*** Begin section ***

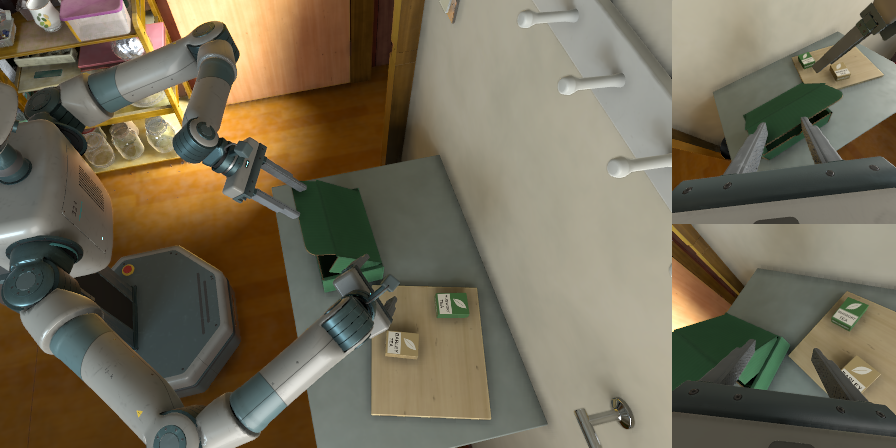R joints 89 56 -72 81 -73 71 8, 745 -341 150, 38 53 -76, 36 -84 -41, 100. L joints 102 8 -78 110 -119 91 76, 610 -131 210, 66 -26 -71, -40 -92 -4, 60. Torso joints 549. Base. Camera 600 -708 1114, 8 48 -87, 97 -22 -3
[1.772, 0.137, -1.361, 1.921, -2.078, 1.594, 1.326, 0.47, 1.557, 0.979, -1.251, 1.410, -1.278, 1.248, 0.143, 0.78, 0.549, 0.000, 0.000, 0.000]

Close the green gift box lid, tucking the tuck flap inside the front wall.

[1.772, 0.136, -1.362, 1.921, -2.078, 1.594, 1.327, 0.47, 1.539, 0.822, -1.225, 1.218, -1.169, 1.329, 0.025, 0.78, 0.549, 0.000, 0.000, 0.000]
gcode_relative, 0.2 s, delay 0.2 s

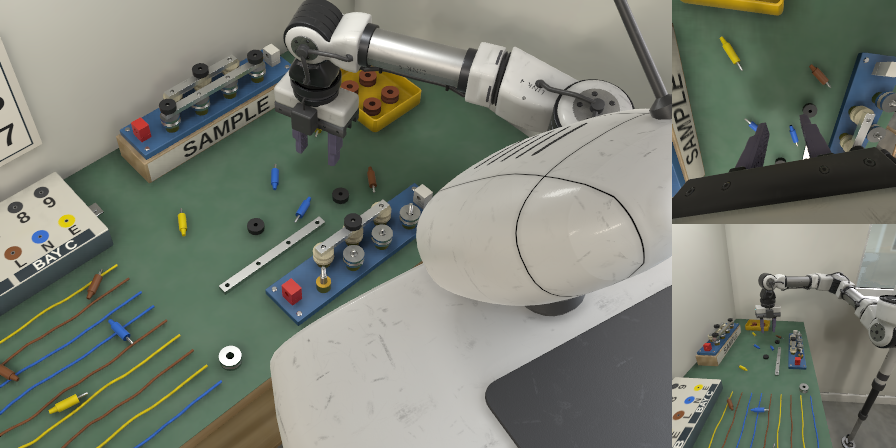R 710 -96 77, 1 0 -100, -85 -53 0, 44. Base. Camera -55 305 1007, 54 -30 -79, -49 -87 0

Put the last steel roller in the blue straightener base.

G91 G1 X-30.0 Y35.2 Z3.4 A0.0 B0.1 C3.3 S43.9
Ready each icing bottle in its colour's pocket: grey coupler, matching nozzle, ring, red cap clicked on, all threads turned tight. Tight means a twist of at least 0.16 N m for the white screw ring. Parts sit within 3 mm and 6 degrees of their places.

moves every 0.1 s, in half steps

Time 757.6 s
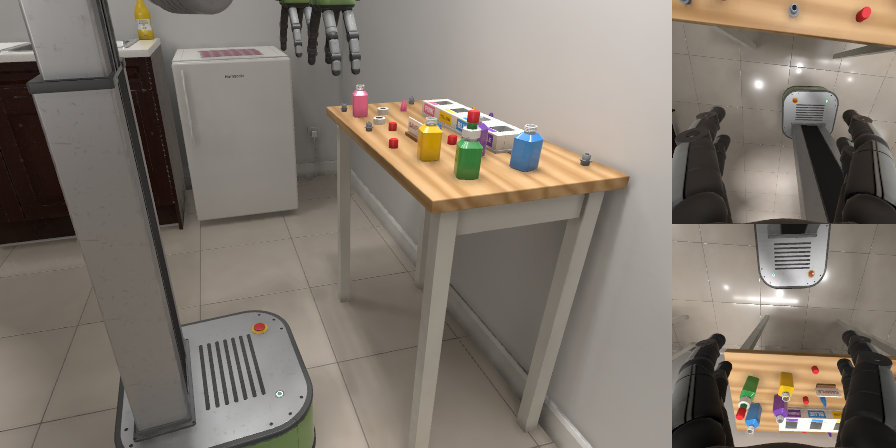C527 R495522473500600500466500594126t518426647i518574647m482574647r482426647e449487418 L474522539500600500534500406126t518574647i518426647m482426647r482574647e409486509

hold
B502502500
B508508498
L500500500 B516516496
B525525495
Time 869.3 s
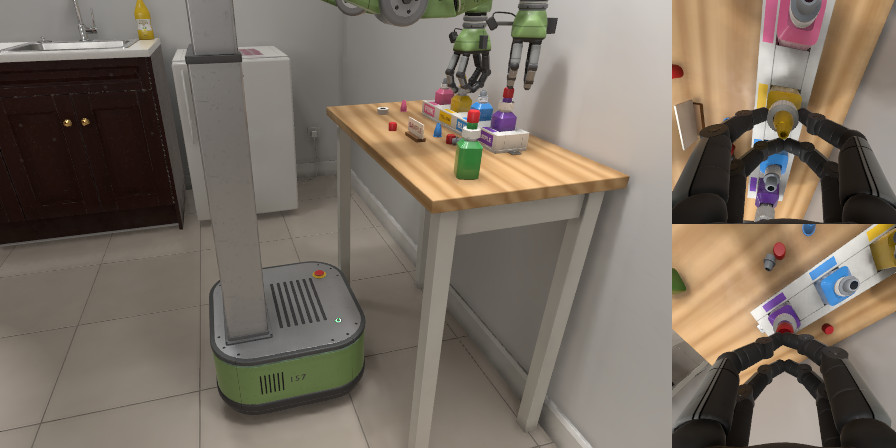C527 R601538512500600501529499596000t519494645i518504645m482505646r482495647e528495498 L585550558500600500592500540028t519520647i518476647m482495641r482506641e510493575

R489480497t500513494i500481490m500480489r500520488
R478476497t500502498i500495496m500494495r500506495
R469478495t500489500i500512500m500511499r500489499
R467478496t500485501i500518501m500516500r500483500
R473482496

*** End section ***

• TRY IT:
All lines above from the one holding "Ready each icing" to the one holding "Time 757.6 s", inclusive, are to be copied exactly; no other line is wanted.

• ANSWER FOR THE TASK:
Ready each icing bottle in its colour's pocket: grey coupler, matching nozzle, ring, red cap clicked on, all threads turned tight. Tight means a twist of at least 0.16 N m for the white screw ring. Parts sit within 3 mm and 6 degrees of their places.

moves every 0.1 s, in half steps

Time 757.6 s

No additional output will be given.